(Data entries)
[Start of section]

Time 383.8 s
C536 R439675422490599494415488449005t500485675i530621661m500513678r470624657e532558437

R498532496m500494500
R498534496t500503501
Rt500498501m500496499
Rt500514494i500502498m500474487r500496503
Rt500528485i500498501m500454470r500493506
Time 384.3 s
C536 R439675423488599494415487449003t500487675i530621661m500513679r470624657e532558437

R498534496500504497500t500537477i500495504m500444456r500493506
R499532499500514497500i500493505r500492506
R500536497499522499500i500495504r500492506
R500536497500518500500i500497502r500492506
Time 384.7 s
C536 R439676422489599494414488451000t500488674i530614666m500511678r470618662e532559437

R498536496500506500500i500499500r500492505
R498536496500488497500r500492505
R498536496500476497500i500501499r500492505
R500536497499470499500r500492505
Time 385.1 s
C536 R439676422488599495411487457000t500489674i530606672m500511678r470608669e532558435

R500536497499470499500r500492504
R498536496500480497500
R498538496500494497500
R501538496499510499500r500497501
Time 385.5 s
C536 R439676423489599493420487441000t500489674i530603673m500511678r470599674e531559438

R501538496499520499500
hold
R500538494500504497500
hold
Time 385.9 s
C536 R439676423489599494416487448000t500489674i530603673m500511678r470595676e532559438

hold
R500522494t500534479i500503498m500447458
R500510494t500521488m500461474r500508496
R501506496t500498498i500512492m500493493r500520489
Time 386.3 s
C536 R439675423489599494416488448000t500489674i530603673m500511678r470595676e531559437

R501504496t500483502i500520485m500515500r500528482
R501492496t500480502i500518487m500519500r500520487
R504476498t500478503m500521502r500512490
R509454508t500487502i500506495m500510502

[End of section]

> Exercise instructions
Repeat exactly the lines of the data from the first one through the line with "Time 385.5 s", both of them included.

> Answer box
Time 383.8 s
C536 R439675422490599494415488449005t500485675i530621661m500513678r470624657e532558437

R498532496m500494500
R498534496t500503501
Rt500498501m500496499
Rt500514494i500502498m500474487r500496503
Rt500528485i500498501m500454470r500493506
Time 384.3 s
C536 R439675423488599494415487449003t500487675i530621661m500513679r470624657e532558437

R498534496500504497500t500537477i500495504m500444456r500493506
R499532499500514497500i500493505r500492506
R500536497499522499500i500495504r500492506
R500536497500518500500i500497502r500492506
Time 384.7 s
C536 R439676422489599494414488451000t500488674i530614666m500511678r470618662e532559437

R498536496500506500500i500499500r500492505
R498536496500488497500r500492505
R498536496500476497500i500501499r500492505
R500536497499470499500r500492505
Time 385.1 s
C536 R439676422488599495411487457000t500489674i530606672m500511678r470608669e532558435

R500536497499470499500r500492504
R498536496500480497500
R498538496500494497500
R501538496499510499500r500497501
Time 385.5 s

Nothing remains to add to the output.